With the aim of contributing to this discussion we analyzed a Moreton wave event associated with an X 6.5 flare observed with high temporal resolution by Hα Solar Telescope for Argentina (HASTA) on December 6, 2006 in the NOAA AR10930. Additionally, data from other instruments were used to investigate the possible origin of the event. We followed three hypothetical scenarios of wave generation (Warmuth et al. 2007), the flare pressure pulse, the CME, and the small-scale ejecta which we refer to as hypothesis H1, H2, and H3. Balasubramaniam et al. (2010) extensively analyzed the same event and concluded that the lateral expansion of an erupting arcade located at the west side of NOAA AR10930 was probably the main cause of this Moreton disturbance (hypothesis H2).

We analyzed the evolution of the Moreton wavefronts and small-scale ejectum at the east side of NOAA AR10930 to investigate the accuracy of each hypothesis.

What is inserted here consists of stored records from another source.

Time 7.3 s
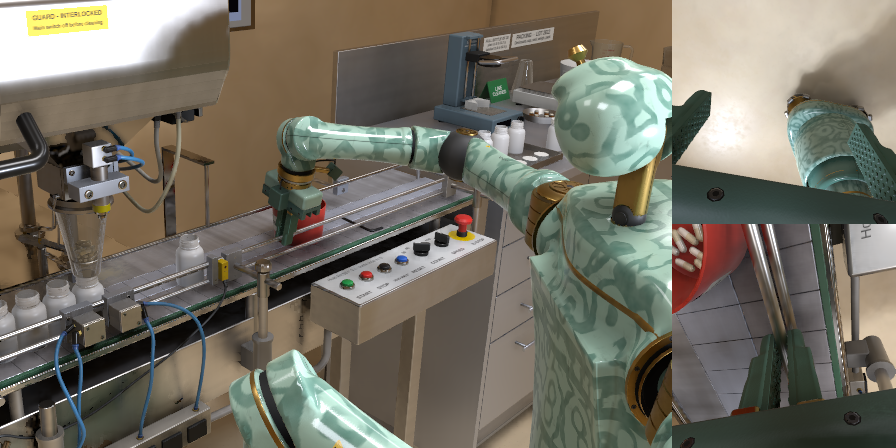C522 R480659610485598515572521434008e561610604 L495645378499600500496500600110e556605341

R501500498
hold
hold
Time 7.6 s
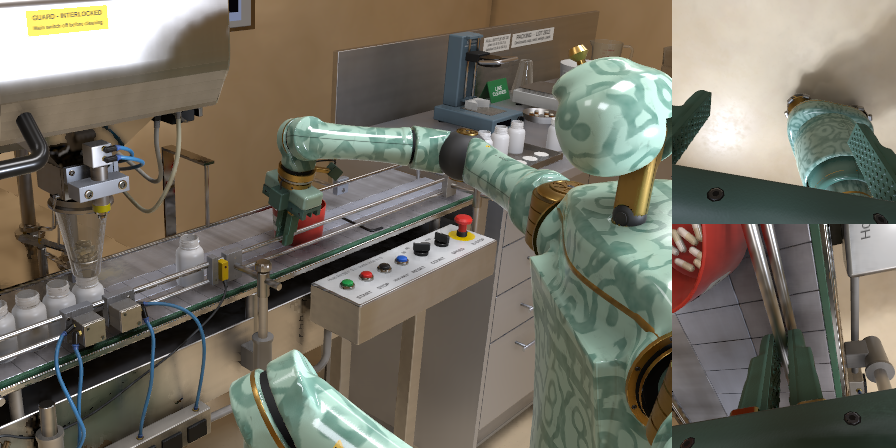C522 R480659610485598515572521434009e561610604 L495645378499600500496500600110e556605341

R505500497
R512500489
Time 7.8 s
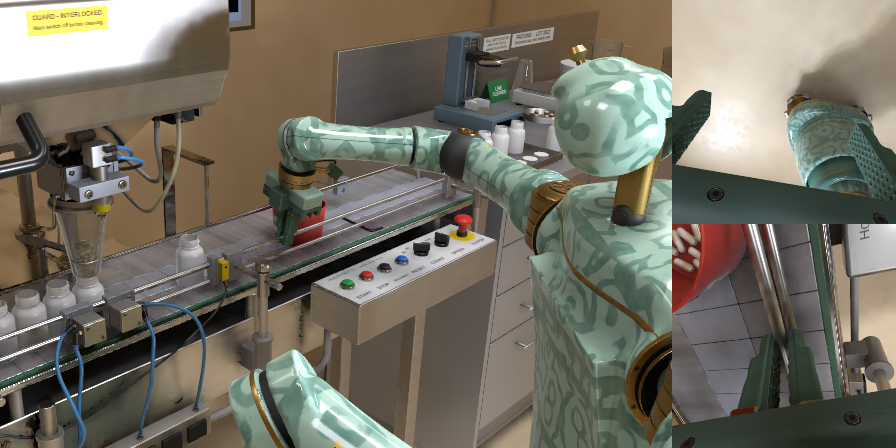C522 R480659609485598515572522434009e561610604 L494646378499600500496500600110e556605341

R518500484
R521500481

Moreover, we measured the ignition times of the flare and the winking of two distant filaments that seem activated by the pass of the single Moreton wavefront, as suggested by Gilbert et al. (2008).

2. The data

HASTA is installed in the Solar Division of the C.U. Cesco Station (OAFA), and provides daily full Sun disk images in the hydrogen Hα emission line at 656.27 nm. It uses a Lyot filter with a full width at half maximum (FWHM) of 0.03 nm. A 1280 × 1024 square pixel CCD chip collects the incoming signal with a spatial resolution of ≈2″ per pixel. The telescope can take images either in patrol or in high-speed mode. The camera takes images every 15 s. Each image is analyzed in real time to detect rapid changes in the overall intensity. If no change is detected, the algorithm stores one image every 1.5 min (patrol mode). On the other hand, if a fast change is detected, the camera automatically switches to the high-speed mode. In this mode, the telescope can take and store full-frame images up to every 3 s (Bagalá et al. 1999). The Hα full-disk images are centered in the frame. The center of the sun disk corresponds to the position P = (640,512) in pixels and the solar radius, on December 6 (2006), is 475 pixels, giving a scale of 1465.2 km pixel^-1 in the images. Coordinates are given in pixels of the HASTA frame.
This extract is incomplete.